Trump, when asked about Zhao, brushed it off. “I do not know who he is,” he said in a 60 Minutes interview, adding only that his sons are “into crypto.”

For supporters, the pardon corrects what they see as political targeting. Teresa Goody Guillén, a partner at Baker and Hostetler, called Zhao’s sentence unprecedented, noting he was a first-time offender who never committed fraud. But even allies admit the move has blurred the line between policy and personal interest.

Some industry voices are already warning of long-term consequences. Azeem Khan, founder of Miden, called the pardon “a spark for scorched earth.” Others, like venture capitalist Nic Carter, said Trump’s actions confirm a pattern. “He does not care about the appearance of impropriety at all,” Carter said. “His sons have been so active in crypto. It makes everything murkier.”

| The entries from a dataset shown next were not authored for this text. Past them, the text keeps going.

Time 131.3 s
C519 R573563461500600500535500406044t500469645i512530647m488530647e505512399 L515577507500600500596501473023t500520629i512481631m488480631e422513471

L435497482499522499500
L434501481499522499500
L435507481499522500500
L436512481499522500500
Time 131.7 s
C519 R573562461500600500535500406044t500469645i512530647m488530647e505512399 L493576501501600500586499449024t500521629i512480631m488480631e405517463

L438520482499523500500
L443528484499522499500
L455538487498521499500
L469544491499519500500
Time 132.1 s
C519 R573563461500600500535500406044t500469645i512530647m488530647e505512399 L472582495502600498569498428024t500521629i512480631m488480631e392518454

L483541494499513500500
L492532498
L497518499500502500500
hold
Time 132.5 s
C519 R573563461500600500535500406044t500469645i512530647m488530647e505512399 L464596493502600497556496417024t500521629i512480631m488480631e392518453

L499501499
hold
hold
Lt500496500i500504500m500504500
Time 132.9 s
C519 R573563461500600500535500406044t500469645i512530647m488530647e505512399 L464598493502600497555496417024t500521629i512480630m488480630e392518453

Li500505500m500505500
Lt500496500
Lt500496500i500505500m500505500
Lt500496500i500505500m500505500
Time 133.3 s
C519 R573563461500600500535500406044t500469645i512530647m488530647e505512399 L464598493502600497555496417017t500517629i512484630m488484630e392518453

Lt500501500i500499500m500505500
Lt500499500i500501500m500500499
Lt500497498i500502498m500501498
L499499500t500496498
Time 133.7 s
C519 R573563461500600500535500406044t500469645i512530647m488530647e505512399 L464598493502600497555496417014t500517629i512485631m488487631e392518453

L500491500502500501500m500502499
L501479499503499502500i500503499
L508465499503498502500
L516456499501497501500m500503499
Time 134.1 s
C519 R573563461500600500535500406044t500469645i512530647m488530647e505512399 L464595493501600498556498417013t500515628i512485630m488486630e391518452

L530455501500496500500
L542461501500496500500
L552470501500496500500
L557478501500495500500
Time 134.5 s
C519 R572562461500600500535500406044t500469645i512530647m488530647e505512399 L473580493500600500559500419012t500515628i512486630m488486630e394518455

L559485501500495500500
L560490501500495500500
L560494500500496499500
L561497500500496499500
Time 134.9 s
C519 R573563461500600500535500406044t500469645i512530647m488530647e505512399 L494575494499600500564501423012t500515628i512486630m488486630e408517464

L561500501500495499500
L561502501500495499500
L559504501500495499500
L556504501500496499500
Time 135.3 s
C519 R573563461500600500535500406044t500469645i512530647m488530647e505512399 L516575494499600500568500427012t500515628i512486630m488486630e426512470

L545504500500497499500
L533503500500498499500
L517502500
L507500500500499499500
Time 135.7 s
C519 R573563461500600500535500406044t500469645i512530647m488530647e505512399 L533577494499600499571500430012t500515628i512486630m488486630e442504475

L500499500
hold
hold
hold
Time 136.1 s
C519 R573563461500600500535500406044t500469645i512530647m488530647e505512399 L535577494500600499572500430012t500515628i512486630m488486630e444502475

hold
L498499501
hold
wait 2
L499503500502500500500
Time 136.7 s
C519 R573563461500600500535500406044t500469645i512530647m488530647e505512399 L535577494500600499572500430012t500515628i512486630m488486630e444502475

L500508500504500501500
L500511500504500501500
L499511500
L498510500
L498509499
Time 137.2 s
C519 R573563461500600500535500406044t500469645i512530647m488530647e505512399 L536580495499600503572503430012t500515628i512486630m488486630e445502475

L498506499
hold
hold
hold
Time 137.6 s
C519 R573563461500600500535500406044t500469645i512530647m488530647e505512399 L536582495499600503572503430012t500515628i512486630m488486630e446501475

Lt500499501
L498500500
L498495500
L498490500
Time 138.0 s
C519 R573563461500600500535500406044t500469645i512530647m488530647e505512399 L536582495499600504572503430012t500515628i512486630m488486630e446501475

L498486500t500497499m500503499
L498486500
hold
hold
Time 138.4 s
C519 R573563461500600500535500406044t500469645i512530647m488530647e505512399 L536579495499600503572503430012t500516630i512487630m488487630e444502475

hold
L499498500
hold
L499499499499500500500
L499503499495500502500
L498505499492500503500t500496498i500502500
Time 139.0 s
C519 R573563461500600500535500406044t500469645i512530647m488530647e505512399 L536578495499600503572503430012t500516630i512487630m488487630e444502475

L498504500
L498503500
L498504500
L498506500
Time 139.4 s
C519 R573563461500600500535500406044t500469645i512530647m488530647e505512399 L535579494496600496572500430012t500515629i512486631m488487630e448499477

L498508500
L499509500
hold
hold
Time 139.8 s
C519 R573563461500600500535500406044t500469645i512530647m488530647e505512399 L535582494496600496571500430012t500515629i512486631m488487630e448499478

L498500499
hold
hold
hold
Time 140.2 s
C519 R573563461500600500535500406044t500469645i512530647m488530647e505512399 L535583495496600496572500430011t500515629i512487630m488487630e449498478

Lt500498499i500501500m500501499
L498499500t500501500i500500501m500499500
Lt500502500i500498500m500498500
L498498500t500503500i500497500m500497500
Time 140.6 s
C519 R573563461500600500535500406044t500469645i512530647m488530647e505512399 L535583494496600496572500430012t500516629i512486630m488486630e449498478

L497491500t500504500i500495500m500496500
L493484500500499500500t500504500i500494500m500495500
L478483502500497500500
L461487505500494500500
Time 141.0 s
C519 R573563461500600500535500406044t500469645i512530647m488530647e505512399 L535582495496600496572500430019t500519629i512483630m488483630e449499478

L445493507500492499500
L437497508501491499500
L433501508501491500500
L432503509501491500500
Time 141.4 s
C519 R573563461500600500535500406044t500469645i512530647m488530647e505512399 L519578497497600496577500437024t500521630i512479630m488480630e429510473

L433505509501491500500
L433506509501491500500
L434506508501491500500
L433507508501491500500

Inside Washington, that murkiness matters. The industry spent hundreds of millions backing pro-crypto candidates in the 2024 elections. Now, with the political tide shifting, many fear a backlash when power changes hands. Stablecoin laws have passed, but broader blockchain regulation may now stall indefinitely.

For US-based exchanges, the threat is also practical. If Binance reenters the market, it could undercut competitors like Coinbase by slashing fees and absorbing losses to gain users. Coinbase has spent the last year diversifying its business, acquiring derivatives platforms and forging deals with PayPal and American Express to build an ecosystem that locks customers in. “Competition is coming,” Khan said. “That is why Coinbase has been so aggressive.”

The irony is that, legally speaking, the pardon changes little. Zhao and Binance are still bound by the plea agreements that ban them from operating in the US. His admissions remain on record. But perception is power and perception in crypto moves markets faster than regulation ever can.

Zhao seems to understand this. In a post on X, he thanked Trump and wrote, “We will do everything we can to help make America the capital of crypto.” Shortly afterward, he quietly changed his bio, removing “ex-binance” from his profile.

Binance still processes over $20 billion in trades each day, nearly eight times more than Coinbase. Its return to the US, even symbolically, could redraw the global crypto map. For now, the blockchain world stands divided: part celebration, part disbelief, and part fear that the same forces that built crypto’s freedom might end up capturing it.